Le Syndicat des travailleuses et travailleurs des Épiciers unis Metro-Richelieu–CSN déplore que Metro ait rejeté la contre-offre syndicale déposée aujourd’hui. Après avoir vu ses dernières propositions être rejetées à 95 % par les membres la semaine dernière, l’employeur persiste à faire la sourde oreille plutôt que de répondre aux revendications légitimes de celles et ceux qui assurent chaque jour le bon fonctionnement de ses opérations.

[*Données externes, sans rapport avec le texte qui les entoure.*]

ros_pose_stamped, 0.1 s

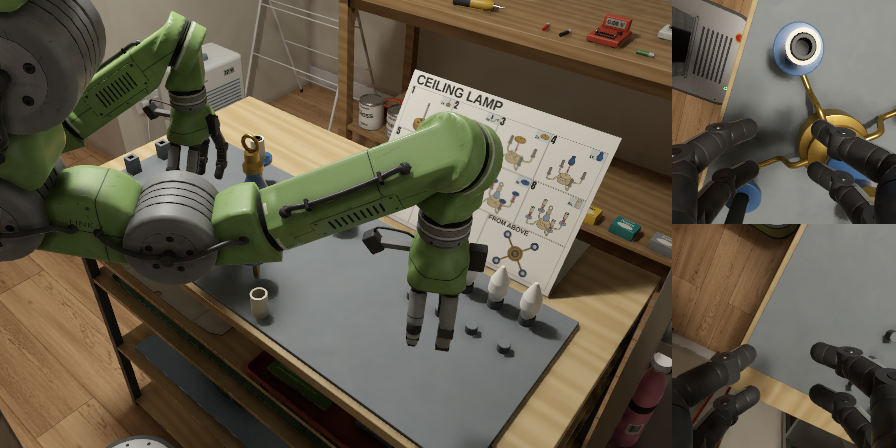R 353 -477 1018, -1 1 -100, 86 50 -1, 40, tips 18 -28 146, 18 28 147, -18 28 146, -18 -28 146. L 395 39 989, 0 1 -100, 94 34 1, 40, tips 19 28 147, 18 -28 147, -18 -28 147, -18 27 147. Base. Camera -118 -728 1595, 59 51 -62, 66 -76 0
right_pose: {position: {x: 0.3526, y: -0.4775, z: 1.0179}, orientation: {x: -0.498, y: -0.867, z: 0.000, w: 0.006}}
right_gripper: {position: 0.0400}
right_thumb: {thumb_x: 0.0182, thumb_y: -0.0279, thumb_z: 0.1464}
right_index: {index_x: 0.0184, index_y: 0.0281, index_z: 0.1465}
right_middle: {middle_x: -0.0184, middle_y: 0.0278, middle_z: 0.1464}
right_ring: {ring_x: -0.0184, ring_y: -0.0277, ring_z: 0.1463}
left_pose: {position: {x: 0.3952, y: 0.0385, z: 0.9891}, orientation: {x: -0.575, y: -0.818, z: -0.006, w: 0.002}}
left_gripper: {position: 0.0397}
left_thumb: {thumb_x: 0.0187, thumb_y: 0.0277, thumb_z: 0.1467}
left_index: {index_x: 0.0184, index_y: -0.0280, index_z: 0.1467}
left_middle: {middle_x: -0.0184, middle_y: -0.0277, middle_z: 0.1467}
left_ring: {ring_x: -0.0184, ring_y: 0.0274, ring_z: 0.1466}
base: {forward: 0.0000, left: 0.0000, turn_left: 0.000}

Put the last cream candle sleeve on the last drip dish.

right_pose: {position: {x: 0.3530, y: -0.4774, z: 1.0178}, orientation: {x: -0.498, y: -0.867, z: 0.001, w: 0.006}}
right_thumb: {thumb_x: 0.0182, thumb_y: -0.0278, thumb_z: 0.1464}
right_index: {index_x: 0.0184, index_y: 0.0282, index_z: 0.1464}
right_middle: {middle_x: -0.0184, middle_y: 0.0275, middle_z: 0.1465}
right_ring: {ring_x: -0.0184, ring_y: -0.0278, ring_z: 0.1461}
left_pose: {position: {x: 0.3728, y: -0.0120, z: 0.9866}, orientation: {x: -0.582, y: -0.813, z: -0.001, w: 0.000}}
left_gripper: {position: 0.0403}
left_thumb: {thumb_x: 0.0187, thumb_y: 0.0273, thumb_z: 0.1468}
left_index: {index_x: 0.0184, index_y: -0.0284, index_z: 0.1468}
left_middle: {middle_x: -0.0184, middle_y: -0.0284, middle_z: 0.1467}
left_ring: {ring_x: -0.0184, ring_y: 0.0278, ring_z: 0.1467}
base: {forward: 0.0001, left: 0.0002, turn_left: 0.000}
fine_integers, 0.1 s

« Notre contre-offre d’aujourd’hui visait justement à rapprocher les parties. En la refusant aussi cavalièrement, Metro refuse une fois de plus de reconnaître la valeur de ses travailleuses et de ses travailleurs. Nous savons que Metro a les moyens de répondre à nos demandes financières. Depuis 2019, notre salaire a augmenté de 11 % alors que le chiffre d’affaires de Metro a augmenté de 28 %, leurs profits de 39 %, les dividendes versés aux actionnaires de plus de 56 % et le salaire de l’ancien PDG Éric LaFlèche, d’au moins 37 %. En agissant ainsi, il est le seul responsable de ce conflit qui s’éternise », affirme le président du syndicat, Matthieu Lafontaine.

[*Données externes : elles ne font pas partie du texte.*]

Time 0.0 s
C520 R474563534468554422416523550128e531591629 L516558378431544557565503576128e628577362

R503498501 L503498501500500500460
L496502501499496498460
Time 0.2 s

Rappelons que les salarié-es sont en grève depuis maintenant 13 semaines pour obtenir une convention collective qui protège leur pouvoir d’achat. Alors que Metro continue d’engranger des profits importants, rien ne justifie son refus de faire les compromis nécessaires pour parvenir à une entente négociée.

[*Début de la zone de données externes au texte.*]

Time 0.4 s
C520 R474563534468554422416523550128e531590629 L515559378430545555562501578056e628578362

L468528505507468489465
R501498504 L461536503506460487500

Une plainte à l’endroit de Metro a d’ailleurs été déposée en mai auprès du Tribunal administratif du travail pour utilisation de briseurs de grève, entrave et ingérence dans les activités syndicales. La CSN et le syndicat représentant les 550 salarié-es du centre de distribution de Laval, du siège social et de l’entrepôt Mérite 1 reprochent à l’entreprise d’avoir eu recours à de nombreux briseurs de grève, en plus d’avoir recours à des agences de placement et autres sous-traitants, pour effectuer le travail de ses employé-es.
« Nous sommes toujours prêts à négocier sérieusement. La balle est dans le camp de Metro. Plus l’employeur s’entête, plus il prolonge inutilement un conflit qu’il a les moyens de régler », conclut M. Lafontaine.